それはとても柔軟です。時間をかけて変化してきています。繋がりはだいたいの場合、一時的です。アート界には、あのJohn Gibsonの像の形状と私の名前を関連付ける人たちもいますが、それは続いてもせいぜい50年か100年のことで、やがてまた違う名前に取って代わられます。自分が作っている作品が必ずしも自分の物であるとは思っていません。私は、それらと関係を持っているだけです。
とても現代的なアプローチですね。土地であろうと恋愛であろうと、所有するという考え方はきわめて複雑です。では、なぜ知的所有権に関してはこうも頭を悩ませるんでしょうか。
その議論は無視して、私たちの文化はそのように回っているのだと考えた方がいいかもしれません。ヒップホップを聞いて育ってわかったことは、自分の好きだった音楽が70年代に既にあって、それが今ヒップホップによって再解釈されているということです。
Notorious B.I.G.がSylvia Striplinをサンプリングしたように。しかしながら、正当性のある考え方でも文化を越えると、面倒なことになります。MacklemoreがLe1fの音楽を盗用するのは奇妙です。なぜならそれは、Macklemoreが自分の文化ではない物を私物化しているからです。
たしかに、微妙な差異や問題になるような例はあります。
ヨーロッパの美術館にある数多くのギリシャ・ローマの彫刻は、似たような問題を引き起こしています。例えば、ドイツは第二次世界大戦中にギリシャから文化財を強奪し、未だに返還していません。そういう問題にも取り組んでいますか。
それはケースごとに特有な問題なので、話はそう単純ではありません。ベルリンの新美術館にある問題は、ボーデ博物館やテートやメトロポリタン美術館が抱える問題とは完全に別物です。返還を要求している国には同情を禁じえません。私がこの手の話に対処を迫られたのは、アロー戦争中に英仏軍によって破壊された北京の頤和園にある柱をスキャンする時でした。生き残った頤和園の兵隊たちはみなヨーロッパへ連行され、皇帝のペット犬まで強奪され、名前を「Looty(略奪品)」と名付けました。彼らは犬まで略奪したんです。
なんと悪趣味な。
略奪品がオークションに出品されたので、中国政府の官僚が干渉して中国へ寄付するようにと落札者に依頼しました。どうやら、中国軍の中にノルウェーの軍人がいて、彼が柱をもらったためにノルウェーのベルゲンにまでたどり着いたようです。柱をスキャンするために私が連絡すると、それらを中国に返還したいという中国人のビジネスマンと競技の最中でした。今では、もう返還されたと思いますが。
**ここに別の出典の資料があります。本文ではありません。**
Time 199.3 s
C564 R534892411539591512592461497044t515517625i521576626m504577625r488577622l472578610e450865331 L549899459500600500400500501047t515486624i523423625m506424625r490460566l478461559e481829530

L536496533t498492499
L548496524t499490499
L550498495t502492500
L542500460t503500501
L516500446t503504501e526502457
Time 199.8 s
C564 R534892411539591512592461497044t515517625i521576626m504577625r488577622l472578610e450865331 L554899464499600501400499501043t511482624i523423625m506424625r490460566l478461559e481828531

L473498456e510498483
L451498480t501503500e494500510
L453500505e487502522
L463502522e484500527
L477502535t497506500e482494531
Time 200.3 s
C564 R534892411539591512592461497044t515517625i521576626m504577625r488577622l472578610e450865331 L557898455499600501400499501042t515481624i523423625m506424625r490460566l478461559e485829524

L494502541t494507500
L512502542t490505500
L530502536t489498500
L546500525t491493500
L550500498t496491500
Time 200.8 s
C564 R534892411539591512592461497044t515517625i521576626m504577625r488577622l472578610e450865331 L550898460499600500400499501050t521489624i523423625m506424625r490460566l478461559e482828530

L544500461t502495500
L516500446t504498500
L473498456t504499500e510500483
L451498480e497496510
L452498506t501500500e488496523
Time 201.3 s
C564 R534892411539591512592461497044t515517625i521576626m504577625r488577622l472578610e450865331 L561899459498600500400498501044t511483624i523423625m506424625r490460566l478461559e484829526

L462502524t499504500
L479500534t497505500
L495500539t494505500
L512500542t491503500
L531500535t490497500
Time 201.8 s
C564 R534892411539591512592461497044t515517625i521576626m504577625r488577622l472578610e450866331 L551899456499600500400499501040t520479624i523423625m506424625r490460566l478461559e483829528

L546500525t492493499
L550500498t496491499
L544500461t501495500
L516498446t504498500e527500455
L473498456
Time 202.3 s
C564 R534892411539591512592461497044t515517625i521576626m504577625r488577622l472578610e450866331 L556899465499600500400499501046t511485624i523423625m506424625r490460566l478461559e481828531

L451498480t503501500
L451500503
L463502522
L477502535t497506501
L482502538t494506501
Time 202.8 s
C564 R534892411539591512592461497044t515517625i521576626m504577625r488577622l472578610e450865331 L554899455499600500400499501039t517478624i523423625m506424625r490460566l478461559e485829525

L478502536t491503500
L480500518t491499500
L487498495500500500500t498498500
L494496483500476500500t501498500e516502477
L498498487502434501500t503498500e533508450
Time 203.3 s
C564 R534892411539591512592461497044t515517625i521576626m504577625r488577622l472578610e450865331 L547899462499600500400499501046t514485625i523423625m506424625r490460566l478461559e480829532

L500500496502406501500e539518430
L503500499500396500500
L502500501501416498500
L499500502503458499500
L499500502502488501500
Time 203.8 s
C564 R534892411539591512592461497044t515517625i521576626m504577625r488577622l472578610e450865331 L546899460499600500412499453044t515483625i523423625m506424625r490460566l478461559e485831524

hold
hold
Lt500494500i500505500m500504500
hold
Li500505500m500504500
スキャンデータをアーカイブする行為や、あなたの作品にある美意識を鑑みると、現在アート界が好むバズワード「ポスト・インターネット・アート」という言葉を思い浮かべます。
ええっと、何ですかそれは。というのも、私はあまりそのような言葉を気にしていません。その言葉が的確な表現だとは思いません。レトロニムの方が興味があります。どういうことかと言うと、カラーテレビが発明されると、それまで「テレビ」と呼ばれていた物が「白黒テレビ」になります。物事が起こる前のアートは全て「インターネット以前のアート」と呼んだ方がいいと思います。しかし、アート界がインターネット関連の作品を気にかけるようになったのは、わりと最近のことです。インターネットがこれだけ大きな影響力を持っていながら、展覧会からはずっと締め出されていることに驚いていました。アートの世界は、あらゆる点でかなり遅れていますね。
両親が今になってフェイスブックを発見したような。
けれど、別に私はそれでイライラさせられているわけではありません。むしろ私が苛立つのは、このムーブメントが産声を上げた時に尽力した多くの人々が、議論からすっかり除外されていることです。